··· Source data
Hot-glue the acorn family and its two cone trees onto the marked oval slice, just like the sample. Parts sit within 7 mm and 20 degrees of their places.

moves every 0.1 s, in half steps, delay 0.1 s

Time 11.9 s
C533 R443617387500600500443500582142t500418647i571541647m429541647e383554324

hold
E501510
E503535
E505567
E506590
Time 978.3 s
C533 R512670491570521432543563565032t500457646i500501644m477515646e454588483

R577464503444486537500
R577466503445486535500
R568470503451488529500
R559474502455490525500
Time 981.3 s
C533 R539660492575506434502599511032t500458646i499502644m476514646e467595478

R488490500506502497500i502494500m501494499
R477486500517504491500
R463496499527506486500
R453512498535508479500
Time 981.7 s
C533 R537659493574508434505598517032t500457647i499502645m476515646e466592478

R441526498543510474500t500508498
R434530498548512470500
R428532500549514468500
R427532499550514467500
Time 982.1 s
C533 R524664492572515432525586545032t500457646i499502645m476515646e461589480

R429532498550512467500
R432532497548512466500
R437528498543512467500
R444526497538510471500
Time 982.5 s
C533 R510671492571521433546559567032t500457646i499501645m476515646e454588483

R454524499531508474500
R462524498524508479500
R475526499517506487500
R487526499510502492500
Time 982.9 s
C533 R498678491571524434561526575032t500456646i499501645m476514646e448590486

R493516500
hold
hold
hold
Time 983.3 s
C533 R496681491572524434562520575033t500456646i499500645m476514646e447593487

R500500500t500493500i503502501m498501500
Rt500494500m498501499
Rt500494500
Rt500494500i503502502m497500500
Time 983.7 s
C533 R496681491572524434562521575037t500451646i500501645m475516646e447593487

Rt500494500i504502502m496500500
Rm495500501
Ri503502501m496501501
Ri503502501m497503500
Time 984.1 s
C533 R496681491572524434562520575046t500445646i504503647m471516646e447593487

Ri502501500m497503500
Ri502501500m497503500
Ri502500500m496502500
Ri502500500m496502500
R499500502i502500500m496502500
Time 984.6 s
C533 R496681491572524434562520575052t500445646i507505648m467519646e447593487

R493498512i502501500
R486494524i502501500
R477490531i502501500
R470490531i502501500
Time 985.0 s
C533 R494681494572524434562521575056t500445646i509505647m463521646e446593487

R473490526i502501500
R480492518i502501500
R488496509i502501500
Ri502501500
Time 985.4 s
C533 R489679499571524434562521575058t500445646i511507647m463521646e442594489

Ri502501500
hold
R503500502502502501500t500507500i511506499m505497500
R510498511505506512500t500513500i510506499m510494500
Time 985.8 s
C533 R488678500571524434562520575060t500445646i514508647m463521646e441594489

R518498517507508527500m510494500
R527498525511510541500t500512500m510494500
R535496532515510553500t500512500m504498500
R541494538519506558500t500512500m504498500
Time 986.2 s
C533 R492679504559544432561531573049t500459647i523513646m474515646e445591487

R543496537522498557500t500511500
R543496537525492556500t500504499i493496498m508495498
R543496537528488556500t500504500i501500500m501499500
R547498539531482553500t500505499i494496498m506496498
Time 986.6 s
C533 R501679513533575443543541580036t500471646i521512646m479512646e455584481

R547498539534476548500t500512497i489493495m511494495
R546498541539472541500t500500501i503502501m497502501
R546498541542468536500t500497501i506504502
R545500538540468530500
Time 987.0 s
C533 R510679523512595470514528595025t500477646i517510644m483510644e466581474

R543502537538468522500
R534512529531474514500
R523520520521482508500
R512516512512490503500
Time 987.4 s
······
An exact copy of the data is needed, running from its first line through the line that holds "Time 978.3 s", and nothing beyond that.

Hot-glue the acorn family and its two cone trees onto the marked oval slice, just like the sample. Parts sit within 7 mm and 20 degrees of their places.

moves every 0.1 s, in half steps, delay 0.1 s

Time 11.9 s
C533 R443617387500600500443500582142t500418647i571541647m429541647e383554324

hold
E501510
E503535
E505567
E506590
Time 978.3 s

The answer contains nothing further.